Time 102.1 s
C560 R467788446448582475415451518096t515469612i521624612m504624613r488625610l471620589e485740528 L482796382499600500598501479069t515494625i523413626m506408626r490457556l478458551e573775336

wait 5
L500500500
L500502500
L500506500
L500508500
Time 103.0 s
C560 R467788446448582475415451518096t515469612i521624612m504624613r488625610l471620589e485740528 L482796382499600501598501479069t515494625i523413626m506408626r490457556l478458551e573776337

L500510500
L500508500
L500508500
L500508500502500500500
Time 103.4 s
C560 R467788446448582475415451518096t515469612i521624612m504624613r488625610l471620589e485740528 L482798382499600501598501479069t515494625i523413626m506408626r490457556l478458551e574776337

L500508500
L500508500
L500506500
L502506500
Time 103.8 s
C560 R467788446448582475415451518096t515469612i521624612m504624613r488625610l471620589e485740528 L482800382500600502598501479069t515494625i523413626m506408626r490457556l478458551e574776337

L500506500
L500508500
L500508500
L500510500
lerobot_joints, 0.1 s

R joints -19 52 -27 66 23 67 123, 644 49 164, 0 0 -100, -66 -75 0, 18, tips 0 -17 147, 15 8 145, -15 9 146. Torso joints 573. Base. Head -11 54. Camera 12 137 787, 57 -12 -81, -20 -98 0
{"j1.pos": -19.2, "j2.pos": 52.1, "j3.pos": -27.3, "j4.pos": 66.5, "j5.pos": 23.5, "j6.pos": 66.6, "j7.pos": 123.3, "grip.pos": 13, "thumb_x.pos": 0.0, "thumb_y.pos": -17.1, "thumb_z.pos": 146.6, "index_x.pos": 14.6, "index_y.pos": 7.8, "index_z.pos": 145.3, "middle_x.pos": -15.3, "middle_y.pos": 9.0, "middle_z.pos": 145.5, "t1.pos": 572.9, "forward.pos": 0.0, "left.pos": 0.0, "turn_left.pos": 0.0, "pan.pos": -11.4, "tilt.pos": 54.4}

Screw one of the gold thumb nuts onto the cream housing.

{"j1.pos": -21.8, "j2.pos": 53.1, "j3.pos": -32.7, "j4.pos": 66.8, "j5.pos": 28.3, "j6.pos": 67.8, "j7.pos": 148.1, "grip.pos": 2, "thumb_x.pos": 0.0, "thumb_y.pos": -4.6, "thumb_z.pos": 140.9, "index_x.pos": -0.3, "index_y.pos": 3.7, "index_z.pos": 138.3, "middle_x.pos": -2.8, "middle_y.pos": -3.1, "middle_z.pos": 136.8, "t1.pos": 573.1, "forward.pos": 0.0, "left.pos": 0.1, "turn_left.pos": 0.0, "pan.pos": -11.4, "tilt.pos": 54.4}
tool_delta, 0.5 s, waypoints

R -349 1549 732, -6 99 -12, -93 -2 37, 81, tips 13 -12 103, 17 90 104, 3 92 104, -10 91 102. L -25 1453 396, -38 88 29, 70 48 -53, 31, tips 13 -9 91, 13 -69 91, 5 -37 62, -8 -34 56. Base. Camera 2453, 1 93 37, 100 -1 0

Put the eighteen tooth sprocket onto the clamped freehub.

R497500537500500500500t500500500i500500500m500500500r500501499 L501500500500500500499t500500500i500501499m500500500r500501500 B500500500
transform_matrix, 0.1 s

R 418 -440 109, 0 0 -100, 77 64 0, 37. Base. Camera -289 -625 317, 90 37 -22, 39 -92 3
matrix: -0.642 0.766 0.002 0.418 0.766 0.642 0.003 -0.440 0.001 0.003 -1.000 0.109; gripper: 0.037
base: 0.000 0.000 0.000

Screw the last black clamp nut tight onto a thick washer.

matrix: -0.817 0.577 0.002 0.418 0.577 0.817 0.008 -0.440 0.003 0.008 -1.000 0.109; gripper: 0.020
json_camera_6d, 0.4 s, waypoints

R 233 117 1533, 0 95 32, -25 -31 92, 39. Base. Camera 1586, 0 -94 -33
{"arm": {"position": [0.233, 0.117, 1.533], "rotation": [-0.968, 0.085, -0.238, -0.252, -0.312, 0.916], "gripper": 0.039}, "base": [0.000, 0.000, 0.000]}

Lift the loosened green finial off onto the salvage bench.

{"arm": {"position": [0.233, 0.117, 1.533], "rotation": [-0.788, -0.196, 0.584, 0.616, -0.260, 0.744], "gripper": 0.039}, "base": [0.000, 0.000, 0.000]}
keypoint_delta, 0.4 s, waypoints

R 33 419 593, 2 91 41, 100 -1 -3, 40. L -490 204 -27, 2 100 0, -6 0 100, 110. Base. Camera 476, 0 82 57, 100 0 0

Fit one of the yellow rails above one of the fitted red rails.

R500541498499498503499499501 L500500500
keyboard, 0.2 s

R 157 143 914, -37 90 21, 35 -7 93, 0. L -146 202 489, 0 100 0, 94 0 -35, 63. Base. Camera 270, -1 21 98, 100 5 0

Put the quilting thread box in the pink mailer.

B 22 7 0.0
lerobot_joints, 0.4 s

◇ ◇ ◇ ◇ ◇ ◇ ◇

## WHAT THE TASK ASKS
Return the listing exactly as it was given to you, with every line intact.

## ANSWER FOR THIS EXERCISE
Time 102.1 s
C560 R467788446448582475415451518096t515469612i521624612m504624613r488625610l471620589e485740528 L482796382499600500598501479069t515494625i523413626m506408626r490457556l478458551e573775336

wait 5
L500500500
L500502500
L500506500
L500508500
Time 103.0 s
C560 R467788446448582475415451518096t515469612i521624612m504624613r488625610l471620589e485740528 L482796382499600501598501479069t515494625i523413626m506408626r490457556l478458551e573776337

L500510500
L500508500
L500508500
L500508500502500500500
Time 103.4 s
C560 R467788446448582475415451518096t515469612i521624612m504624613r488625610l471620589e485740528 L482798382499600501598501479069t515494625i523413626m506408626r490457556l478458551e574776337

L500508500
L500508500
L500506500
L502506500
Time 103.8 s
C560 R467788446448582475415451518096t515469612i521624612m504624613r488625610l471620589e485740528 L482800382500600502598501479069t515494625i523413626m506408626r490457556l478458551e574776337

L500506500
L500508500
L500508500
L500510500
lerobot_joints, 0.1 s

R joints -19 52 -27 66 23 67 123, 644 49 164, 0 0 -100, -66 -75 0, 18, tips 0 -17 147, 15 8 145, -15 9 146. Torso joints 573. Base. Head -11 54. Camera 12 137 787, 57 -12 -81, -20 -98 0
{"j1.pos": -19.2, "j2.pos": 52.1, "j3.pos": -27.3, "j4.pos": 66.5, "j5.pos": 23.5, "j6.pos": 66.6, "j7.pos": 123.3, "grip.pos": 13, "thumb_x.pos": 0.0, "thumb_y.pos": -17.1, "thumb_z.pos": 146.6, "index_x.pos": 14.6, "index_y.pos": 7.8, "index_z.pos": 145.3, "middle_x.pos": -15.3, "middle_y.pos": 9.0, "middle_z.pos": 145.5, "t1.pos": 572.9, "forward.pos": 0.0, "left.pos": 0.0, "turn_left.pos": 0.0, "pan.pos": -11.4, "tilt.pos": 54.4}

Screw one of the gold thumb nuts onto the cream housing.

{"j1.pos": -21.8, "j2.pos": 53.1, "j3.pos": -32.7, "j4.pos": 66.8, "j5.pos": 28.3, "j6.pos": 67.8, "j7.pos": 148.1, "grip.pos": 2, "thumb_x.pos": 0.0, "thumb_y.pos": -4.6, "thumb_z.pos": 140.9, "index_x.pos": -0.3, "index_y.pos": 3.7, "index_z.pos": 138.3, "middle_x.pos": -2.8, "middle_y.pos": -3.1, "middle_z.pos": 136.8, "t1.pos": 573.1, "forward.pos": 0.0, "left.pos": 0.1, "turn_left.pos": 0.0, "pan.pos": -11.4, "tilt.pos": 54.4}
tool_delta, 0.5 s, waypoints

R -349 1549 732, -6 99 -12, -93 -2 37, 81, tips 13 -12 103, 17 90 104, 3 92 104, -10 91 102. L -25 1453 396, -38 88 29, 70 48 -53, 31, tips 13 -9 91, 13 -69 91, 5 -37 62, -8 -34 56. Base. Camera 2453, 1 93 37, 100 -1 0

Put the eighteen tooth sprocket onto the clamped freehub.

R497500537500500500500t500500500i500500500m500500500r500501499 L501500500500500500499t500500500i500501499m500500500r500501500 B500500500
transform_matrix, 0.1 s

R 418 -440 109, 0 0 -100, 77 64 0, 37. Base. Camera -289 -625 317, 90 37 -22, 39 -92 3
matrix: -0.642 0.766 0.002 0.418 0.766 0.642 0.003 -0.440 0.001 0.003 -1.000 0.109; gripper: 0.037
base: 0.000 0.000 0.000

Screw the last black clamp nut tight onto a thick washer.

matrix: -0.817 0.577 0.002 0.418 0.577 0.817 0.008 -0.440 0.003 0.008 -1.000 0.109; gripper: 0.020
json_camera_6d, 0.4 s, waypoints

R 233 117 1533, 0 95 32, -25 -31 92, 39. Base. Camera 1586, 0 -94 -33
{"arm": {"position": [0.233, 0.117, 1.533], "rotation": [-0.968, 0.085, -0.238, -0.252, -0.312, 0.916], "gripper": 0.039}, "base": [0.000, 0.000, 0.000]}

Lift the loosened green finial off onto the salvage bench.

{"arm": {"position": [0.233, 0.117, 1.533], "rotation": [-0.788, -0.196, 0.584, 0.616, -0.260, 0.744], "gripper": 0.039}, "base": [0.000, 0.000, 0.000]}
keypoint_delta, 0.4 s, waypoints

R 33 419 593, 2 91 41, 100 -1 -3, 40. L -490 204 -27, 2 100 0, -6 0 100, 110. Base. Camera 476, 0 82 57, 100 0 0

Fit one of the yellow rails above one of the fitted red rails.

R500541498499498503499499501 L500500500
keyboard, 0.2 s

R 157 143 914, -37 90 21, 35 -7 93, 0. L -146 202 489, 0 100 0, 94 0 -35, 63. Base. Camera 270, -1 21 98, 100 5 0

Put the quilting thread box in the pink mailer.

B 22 7 0.0
lerobot_joints, 0.4 s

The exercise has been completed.